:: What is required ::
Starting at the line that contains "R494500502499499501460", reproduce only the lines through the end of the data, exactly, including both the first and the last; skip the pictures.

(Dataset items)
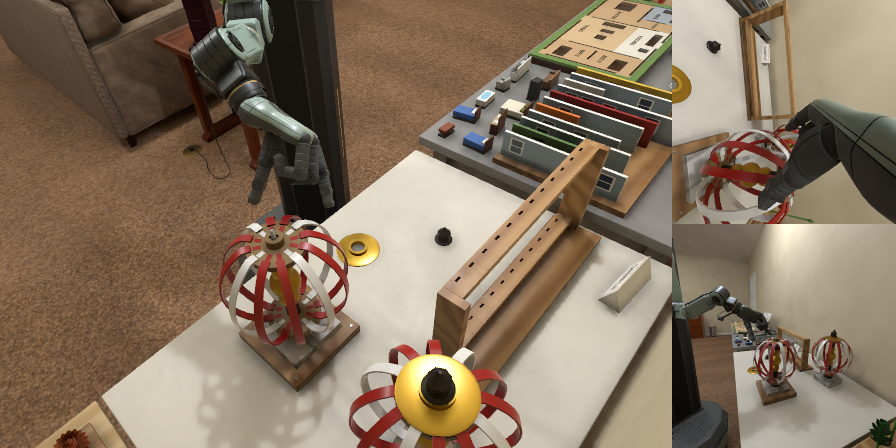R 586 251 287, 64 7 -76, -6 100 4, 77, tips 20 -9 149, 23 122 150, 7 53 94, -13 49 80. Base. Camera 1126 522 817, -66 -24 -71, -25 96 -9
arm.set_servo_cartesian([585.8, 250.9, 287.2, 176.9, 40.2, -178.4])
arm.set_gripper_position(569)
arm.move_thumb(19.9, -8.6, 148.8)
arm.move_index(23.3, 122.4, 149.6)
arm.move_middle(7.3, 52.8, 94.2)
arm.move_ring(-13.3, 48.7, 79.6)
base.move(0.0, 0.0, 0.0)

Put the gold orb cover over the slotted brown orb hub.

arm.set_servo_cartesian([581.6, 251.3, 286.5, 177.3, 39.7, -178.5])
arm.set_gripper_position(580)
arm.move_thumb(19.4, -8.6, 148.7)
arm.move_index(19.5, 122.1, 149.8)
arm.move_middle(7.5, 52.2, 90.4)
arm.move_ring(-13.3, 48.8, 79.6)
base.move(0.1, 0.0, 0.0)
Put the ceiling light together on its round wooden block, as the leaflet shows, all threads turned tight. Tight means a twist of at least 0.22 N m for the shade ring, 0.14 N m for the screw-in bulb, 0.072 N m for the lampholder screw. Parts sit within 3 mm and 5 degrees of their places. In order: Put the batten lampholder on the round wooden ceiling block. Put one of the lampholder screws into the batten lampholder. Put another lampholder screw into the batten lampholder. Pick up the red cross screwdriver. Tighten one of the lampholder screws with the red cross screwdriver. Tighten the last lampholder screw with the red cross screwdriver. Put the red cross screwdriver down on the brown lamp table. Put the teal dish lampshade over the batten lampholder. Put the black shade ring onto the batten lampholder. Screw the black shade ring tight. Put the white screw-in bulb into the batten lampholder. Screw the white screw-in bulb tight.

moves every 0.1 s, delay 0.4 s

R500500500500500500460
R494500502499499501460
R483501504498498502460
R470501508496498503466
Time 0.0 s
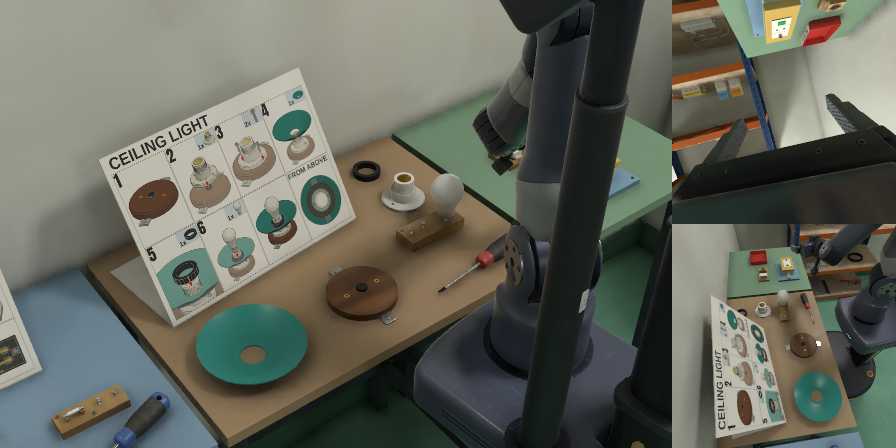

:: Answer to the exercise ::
R494500502499499501460
R483501504498498502460
R470501508496498503466
Time 0.0 s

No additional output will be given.